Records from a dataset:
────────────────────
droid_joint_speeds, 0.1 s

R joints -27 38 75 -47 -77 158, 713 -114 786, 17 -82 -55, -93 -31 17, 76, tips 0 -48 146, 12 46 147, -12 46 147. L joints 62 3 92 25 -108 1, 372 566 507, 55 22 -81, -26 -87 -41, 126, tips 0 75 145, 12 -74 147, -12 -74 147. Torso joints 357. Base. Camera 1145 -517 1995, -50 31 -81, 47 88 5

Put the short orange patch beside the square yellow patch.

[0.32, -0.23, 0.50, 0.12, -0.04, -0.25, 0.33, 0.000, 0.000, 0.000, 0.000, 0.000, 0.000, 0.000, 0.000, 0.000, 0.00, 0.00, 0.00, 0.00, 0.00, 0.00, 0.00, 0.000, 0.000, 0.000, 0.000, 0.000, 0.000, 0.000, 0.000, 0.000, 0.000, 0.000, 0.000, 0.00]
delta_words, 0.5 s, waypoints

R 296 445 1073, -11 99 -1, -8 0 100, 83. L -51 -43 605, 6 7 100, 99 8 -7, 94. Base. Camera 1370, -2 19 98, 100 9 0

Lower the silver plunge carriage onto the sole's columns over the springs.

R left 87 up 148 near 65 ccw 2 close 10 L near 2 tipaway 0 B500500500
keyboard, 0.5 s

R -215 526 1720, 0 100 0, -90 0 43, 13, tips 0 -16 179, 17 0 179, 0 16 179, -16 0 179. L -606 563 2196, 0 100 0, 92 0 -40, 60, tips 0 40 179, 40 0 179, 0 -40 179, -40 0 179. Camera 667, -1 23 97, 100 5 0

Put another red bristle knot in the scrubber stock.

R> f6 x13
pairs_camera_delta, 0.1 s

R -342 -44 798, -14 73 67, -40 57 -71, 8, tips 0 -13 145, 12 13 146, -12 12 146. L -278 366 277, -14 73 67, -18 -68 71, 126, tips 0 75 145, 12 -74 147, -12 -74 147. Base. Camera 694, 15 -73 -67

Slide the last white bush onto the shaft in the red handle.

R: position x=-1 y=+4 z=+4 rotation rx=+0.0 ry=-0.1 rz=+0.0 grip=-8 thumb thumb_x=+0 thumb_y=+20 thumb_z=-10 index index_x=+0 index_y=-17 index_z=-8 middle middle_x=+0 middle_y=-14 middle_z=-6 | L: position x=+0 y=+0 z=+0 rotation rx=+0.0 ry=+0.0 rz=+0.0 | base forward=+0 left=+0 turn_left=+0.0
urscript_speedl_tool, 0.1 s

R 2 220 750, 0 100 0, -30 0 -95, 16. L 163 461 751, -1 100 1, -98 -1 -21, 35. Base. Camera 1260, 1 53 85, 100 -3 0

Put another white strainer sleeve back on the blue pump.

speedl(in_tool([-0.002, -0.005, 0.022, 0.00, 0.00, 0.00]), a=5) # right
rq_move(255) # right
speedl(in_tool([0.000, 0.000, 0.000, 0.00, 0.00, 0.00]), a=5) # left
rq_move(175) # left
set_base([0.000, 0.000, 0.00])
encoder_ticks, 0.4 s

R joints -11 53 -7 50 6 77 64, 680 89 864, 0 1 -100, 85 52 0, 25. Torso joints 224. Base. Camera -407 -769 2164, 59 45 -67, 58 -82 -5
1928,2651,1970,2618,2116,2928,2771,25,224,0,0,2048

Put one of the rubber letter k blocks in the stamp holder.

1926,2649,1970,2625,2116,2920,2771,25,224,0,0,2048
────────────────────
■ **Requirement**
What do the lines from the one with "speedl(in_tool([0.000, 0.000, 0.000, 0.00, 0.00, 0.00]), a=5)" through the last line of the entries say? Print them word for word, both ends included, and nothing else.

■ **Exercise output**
speedl(in_tool([0.000, 0.000, 0.000, 0.00, 0.00, 0.00]), a=5) # left
rq_move(175) # left
set_base([0.000, 0.000, 0.00])
encoder_ticks, 0.4 s

R joints -11 53 -7 50 6 77 64, 680 89 864, 0 1 -100, 85 52 0, 25. Torso joints 224. Base. Camera -407 -769 2164, 59 45 -67, 58 -82 -5
1928,2651,1970,2618,2116,2928,2771,25,224,0,0,2048

Put one of the rubber letter k blocks in the stamp holder.

1926,2649,1970,2625,2116,2920,2771,25,224,0,0,2048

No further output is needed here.